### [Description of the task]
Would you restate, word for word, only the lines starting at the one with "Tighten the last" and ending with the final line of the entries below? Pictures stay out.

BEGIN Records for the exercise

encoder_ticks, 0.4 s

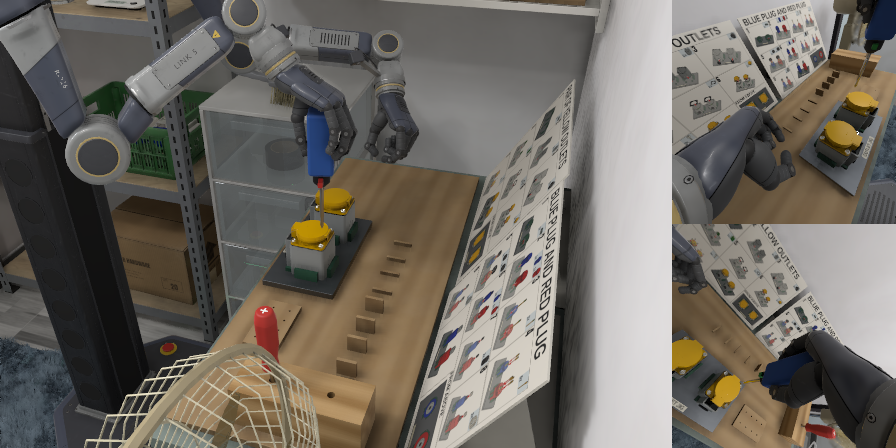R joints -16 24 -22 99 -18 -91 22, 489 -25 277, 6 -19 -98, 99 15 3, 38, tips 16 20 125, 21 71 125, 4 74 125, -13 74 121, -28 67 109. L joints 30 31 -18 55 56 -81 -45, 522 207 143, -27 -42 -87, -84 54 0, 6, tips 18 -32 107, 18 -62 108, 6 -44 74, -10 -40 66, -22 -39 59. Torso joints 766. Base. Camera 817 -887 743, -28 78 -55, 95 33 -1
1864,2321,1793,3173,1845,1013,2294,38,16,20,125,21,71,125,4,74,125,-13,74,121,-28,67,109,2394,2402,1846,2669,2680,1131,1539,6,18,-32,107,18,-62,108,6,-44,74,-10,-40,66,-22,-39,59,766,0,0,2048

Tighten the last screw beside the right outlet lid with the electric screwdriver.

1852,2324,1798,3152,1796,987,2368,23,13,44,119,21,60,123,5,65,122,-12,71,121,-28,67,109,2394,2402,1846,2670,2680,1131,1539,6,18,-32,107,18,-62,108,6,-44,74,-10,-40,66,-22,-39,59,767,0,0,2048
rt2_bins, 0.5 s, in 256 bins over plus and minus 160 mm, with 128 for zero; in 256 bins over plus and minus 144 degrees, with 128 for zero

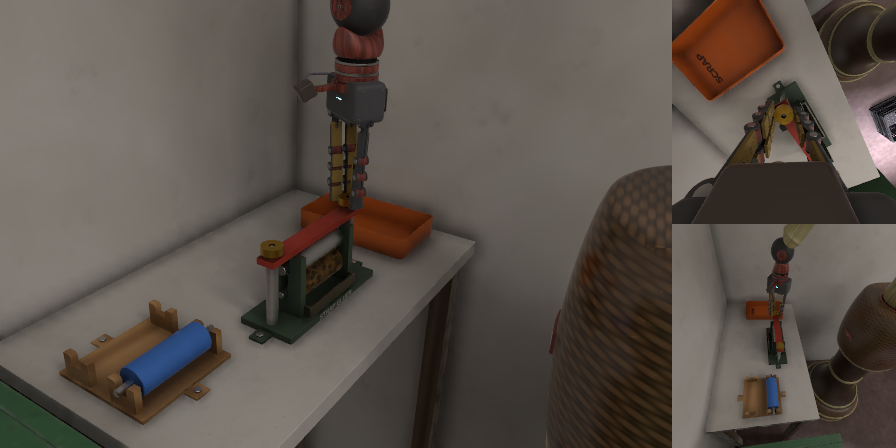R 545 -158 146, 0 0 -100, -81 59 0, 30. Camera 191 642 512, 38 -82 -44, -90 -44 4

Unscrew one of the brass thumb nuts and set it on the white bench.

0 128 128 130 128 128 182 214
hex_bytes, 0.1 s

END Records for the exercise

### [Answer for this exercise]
Tighten the last screw beside the right outlet lid with the electric screwdriver.

1852,2324,1798,3152,1796,987,2368,23,13,44,119,21,60,123,5,65,122,-12,71,121,-28,67,109,2394,2402,1846,2670,2680,1131,1539,6,18,-32,107,18,-62,108,6,-44,74,-10,-40,66,-22,-39,59,767,0,0,2048
rt2_bins, 0.5 s, in 256 bins over plus and minus 160 mm, with 128 for zero; in 256 bins over plus and minus 144 degrees, with 128 for zero

R 545 -158 146, 0 0 -100, -81 59 0, 30. Camera 191 642 512, 38 -82 -44, -90 -44 4

Unscrew one of the brass thumb nuts and set it on the white bench.

0 128 128 130 128 128 182 214
hex_bytes, 0.1 s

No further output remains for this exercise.